His sitting function showed remarked recovery. He reported improved static and dynamic sitting balance and his overall standing stability improved.

Standing

Syed also showed improvements in his standing stability and balance. He was able to stand with minimal assistance which continued to improve further with training.

Case Summary

Syed sustained a traumatic spinal cord injury at C6-C7 level resulting in weakness in his upper limbs and complete paralysis in his lower limbs. With extensive training in Malaysia, his upper limb functions significantly improved to an extent where he regained partial functions back. However, his lower limbs remained completely paralyzed.

He was evaluated for a potential Epidural spinal cord stimulation surgery, specifically targeting his lower limbs motor function. He went through extensive medical evaluation after which it was concluded that Syed was a suitable candidate for the treatment. He was also recommended to receive stem cell treatment to promote the regeneration of the injured spinal cord and reduce scar tissue.

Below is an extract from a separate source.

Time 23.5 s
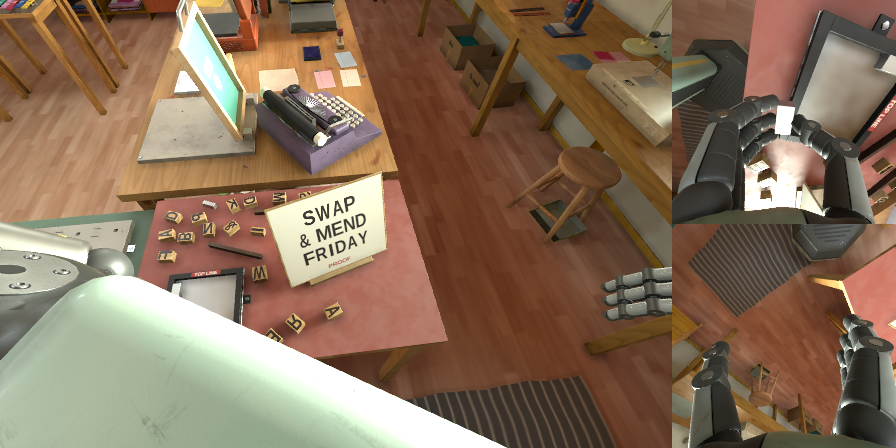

The surgery went well without side effects and there was a recovery period of 2 days. After that we started mapping lower limb muscles which showed immediate signs of recovery. During the 2nd week of the treatment, we started standing and walking training which continued towards the end of his 35 days stay. At the end we saw significant recovery of his muscle functions to where he was able to stand and walk with upper body support. There were mild changes in his sensory functions, improved standing and sitting balance, and improved autonomic function. Also, due to the level of injury, cervical level, he suffered from postural hypotension which has been stabilized during this time here and his overall blood pressure level reminded stable with no major drops. The overall treatment outcomes were extremely satisfactory, and Syed was discharged with rehab
programs to continue back in Malaysia.